Its not just about Christmas either, although it does become overwhelmingly obvious at this time of year. I have seen nursery and primary children "graduate", complete with cap and gown leaving little to look forward later; I recently heard of a family having a three-tiered cake for their baby's first birthday (and couldn't help wondering what their wedding cake would be like); "youth groups" which once catered for teenagers seem increasingly to be the domain of younger children; and I'm sure there are a multitude of other examples.

The most dangerous aspect of it is undoubtedly the credit culture, where a whole culture telling you that you don't have to wait has led to a spiralling personal debt crisis about which the entire establishment seems to be keeping its head firmly buried in the sand. It may sound like an exaggeration to equate putting up your Christmas tree on the first of December with the growth in the pay day loan industry, but I wonder if somewhere along the line they are symptoms of the same culture.

I am not saying I have got the balance right myself, in fact, I am fairly certain I haven't. Because although I have definitely not started celebrating Christmas yet, neither have I set aside enough time to actively anticipate the season to come (by which I don't mean getting my Christmas cards written, although that would probably not be a bad idea some time soon).

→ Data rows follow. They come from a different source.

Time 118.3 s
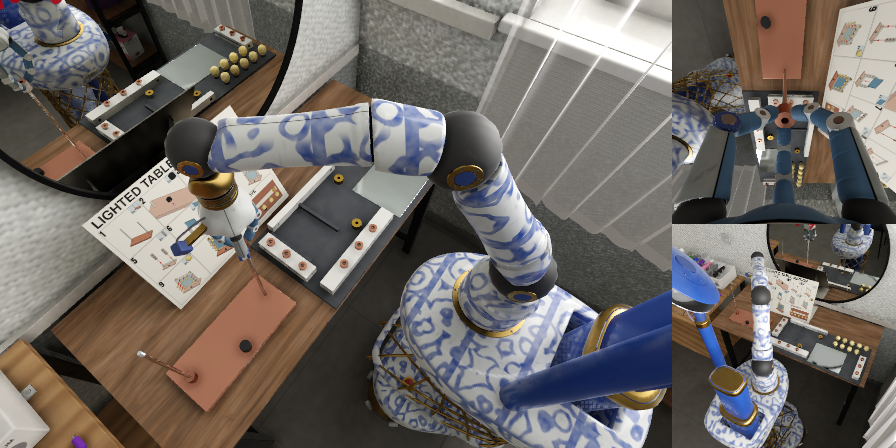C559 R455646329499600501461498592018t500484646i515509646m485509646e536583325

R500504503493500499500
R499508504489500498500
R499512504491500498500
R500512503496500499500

Waiting does not mean just "carrying on as usual for a bit longer before beginning" but actively looking forward. I think that is the point of the season of Advent in the church calendar: not to be a time of just carrying on as normal, nor to be a time to start celebrating Christmas already; but a time to actively look forward to celebrations to come; to live in the joyful hope of a future promise.

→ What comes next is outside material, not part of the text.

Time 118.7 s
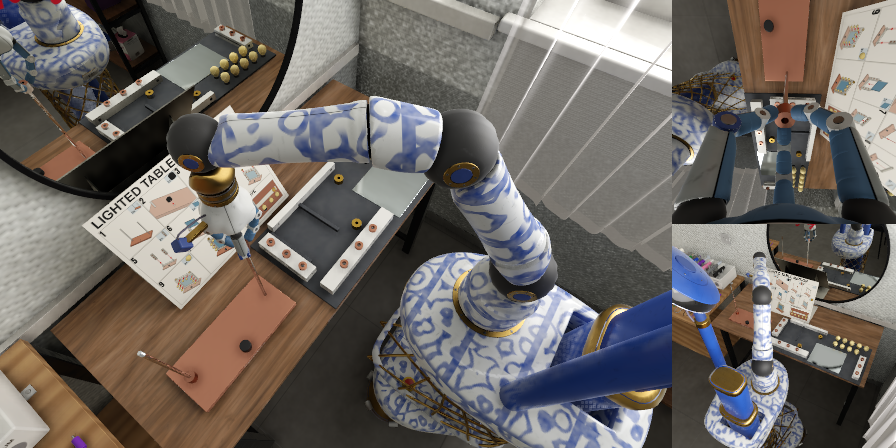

It is this "waiting in hope" which I fear we have somewhat lost and, although I don't know how, would like us to be able to collectively rediscover.

Saturday, 30 November 2013

Thoughts about Andrew

I would like to wish you all a very Happy St Andrew's day!

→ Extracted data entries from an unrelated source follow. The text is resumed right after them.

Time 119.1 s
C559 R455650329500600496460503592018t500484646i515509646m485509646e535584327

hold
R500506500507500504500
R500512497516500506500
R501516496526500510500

I can claim no Scottish connections, so this may seem like a slightly odd occasion on which to write a blog post. Then again, I am more-than-slightly sceptical of the story of Andrew's bones coming to Scotland so I am not entirely sure he can claim much of a genuine connection with Scotland either. But I have had a half written blog post about St Andrew for quite some time and today seemed like as good a time to put it up as any.

I think I quite like St Andrew. Admittedly, we don't know a lot about him, but it strikes me there are some interesting details in the few mentions of him in the gospels and I thought I'd share them here on the off chance that others might find them vaguely interesting too.

In Greek, Andrew (Ανδρέας) means man; incidentally the same meaning as Adam. It is surely intentional that Jesus' first (or second, depending which gospel account you read) disciple is Andrew, or man, or perhaps we could say humanity. Perhaps the "new Adam" is not just Christ, but his disciples and followers.

Andrew is introduced to us with his "brother" Simon. But Simon (שִׁמְעוֹן) is a Hebrew name, while Andrew (Ανδρέας) is from the Greek. It seems probable then, despite all our assumptions, that these were perhaps not biological brothers, and yet there is no doubt that we are encouraged to think of these, the first of Christ's followers, in terms of the closest of familial relations. Already, in this first call, we have a call not just to be followers of Christ, and 'fishers of men', but to be brothers to one another.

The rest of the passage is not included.